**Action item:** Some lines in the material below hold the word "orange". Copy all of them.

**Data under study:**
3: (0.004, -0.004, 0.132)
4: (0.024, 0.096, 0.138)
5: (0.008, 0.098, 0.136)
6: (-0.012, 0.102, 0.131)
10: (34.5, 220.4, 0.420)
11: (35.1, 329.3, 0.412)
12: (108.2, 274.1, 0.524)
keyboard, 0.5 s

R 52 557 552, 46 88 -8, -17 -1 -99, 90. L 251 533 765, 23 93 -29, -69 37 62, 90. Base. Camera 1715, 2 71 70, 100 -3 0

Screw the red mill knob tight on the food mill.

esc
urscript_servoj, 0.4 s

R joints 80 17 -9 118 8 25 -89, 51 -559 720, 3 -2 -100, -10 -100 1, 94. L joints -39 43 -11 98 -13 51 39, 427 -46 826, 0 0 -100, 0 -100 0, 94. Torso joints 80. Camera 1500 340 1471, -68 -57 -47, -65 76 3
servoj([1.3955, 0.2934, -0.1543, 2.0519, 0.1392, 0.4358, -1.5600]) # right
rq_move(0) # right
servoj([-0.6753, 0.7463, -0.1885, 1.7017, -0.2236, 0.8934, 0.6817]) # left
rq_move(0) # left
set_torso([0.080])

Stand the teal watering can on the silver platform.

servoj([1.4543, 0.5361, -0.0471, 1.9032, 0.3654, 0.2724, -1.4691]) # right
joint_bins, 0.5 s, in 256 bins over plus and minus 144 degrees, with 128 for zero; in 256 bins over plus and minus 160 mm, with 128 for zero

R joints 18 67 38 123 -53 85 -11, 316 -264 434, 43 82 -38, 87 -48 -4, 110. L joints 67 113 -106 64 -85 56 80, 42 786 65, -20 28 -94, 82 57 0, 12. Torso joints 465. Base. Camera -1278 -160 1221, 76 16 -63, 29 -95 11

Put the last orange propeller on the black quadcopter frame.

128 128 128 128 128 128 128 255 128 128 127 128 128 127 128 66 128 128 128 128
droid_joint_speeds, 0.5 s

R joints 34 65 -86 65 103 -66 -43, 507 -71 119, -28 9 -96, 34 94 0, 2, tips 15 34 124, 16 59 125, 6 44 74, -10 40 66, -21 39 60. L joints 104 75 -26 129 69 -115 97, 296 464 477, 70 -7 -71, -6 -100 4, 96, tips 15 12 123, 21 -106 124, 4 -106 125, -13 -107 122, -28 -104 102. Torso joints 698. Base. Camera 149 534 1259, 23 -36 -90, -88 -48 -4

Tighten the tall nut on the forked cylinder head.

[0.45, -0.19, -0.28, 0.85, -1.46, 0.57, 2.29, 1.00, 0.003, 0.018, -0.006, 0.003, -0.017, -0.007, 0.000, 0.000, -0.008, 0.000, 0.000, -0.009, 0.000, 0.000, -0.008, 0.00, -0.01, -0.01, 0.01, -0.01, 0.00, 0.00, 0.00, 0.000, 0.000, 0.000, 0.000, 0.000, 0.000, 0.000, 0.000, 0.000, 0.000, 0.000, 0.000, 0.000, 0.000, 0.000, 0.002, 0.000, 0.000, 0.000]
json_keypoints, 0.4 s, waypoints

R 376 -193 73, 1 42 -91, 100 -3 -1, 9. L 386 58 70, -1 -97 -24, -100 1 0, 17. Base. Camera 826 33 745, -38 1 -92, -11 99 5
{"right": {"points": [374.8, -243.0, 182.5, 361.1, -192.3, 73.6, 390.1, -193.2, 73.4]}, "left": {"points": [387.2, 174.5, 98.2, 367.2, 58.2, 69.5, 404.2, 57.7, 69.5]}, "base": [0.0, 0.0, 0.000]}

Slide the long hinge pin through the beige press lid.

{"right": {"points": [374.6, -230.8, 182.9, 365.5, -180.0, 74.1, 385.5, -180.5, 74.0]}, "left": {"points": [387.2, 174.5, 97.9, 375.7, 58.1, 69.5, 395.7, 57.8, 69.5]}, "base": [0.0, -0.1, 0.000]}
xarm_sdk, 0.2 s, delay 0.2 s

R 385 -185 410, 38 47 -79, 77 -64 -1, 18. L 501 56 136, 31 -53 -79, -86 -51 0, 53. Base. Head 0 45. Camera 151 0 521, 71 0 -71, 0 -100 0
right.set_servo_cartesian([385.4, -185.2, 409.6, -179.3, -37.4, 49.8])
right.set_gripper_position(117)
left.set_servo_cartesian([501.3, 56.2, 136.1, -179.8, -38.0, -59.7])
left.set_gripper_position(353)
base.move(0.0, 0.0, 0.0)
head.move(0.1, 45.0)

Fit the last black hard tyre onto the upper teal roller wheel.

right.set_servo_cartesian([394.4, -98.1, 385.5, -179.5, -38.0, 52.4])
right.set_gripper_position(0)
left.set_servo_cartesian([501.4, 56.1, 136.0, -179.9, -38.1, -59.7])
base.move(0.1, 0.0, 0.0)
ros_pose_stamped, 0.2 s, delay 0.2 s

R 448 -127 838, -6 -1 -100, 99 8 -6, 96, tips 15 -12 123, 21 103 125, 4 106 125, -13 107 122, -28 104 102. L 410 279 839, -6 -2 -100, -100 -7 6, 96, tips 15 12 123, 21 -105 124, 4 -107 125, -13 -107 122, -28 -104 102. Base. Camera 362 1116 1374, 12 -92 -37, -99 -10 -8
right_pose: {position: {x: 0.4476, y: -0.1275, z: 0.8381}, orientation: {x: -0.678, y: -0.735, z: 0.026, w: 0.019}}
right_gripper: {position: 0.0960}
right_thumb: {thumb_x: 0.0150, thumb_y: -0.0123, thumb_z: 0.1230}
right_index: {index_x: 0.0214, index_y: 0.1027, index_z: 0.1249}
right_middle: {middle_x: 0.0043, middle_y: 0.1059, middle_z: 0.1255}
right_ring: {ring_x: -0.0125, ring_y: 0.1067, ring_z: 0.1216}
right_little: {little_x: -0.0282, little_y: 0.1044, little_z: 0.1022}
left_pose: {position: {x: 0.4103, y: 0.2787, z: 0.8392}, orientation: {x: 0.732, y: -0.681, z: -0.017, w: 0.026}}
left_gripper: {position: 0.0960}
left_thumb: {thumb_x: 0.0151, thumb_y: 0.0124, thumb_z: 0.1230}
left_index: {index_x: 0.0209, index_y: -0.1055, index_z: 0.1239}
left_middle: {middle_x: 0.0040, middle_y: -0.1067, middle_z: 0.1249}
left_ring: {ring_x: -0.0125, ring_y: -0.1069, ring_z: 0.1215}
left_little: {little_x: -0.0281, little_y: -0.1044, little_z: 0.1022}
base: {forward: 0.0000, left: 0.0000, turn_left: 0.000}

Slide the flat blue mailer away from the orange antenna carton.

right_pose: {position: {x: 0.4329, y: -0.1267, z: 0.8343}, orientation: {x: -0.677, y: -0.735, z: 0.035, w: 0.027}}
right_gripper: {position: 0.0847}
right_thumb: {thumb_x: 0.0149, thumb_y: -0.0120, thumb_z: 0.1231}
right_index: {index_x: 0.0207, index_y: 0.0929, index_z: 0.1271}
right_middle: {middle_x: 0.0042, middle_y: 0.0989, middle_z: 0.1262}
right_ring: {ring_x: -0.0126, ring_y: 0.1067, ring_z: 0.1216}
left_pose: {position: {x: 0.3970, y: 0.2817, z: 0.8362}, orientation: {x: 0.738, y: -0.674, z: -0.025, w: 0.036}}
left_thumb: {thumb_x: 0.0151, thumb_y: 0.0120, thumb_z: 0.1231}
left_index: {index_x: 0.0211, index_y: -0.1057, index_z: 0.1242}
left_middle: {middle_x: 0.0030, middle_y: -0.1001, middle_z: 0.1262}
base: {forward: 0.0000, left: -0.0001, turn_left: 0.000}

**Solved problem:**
Put the last orange propeller on the black quadcopter frame.
Slide the flat blue mailer away from the orange antenna carton.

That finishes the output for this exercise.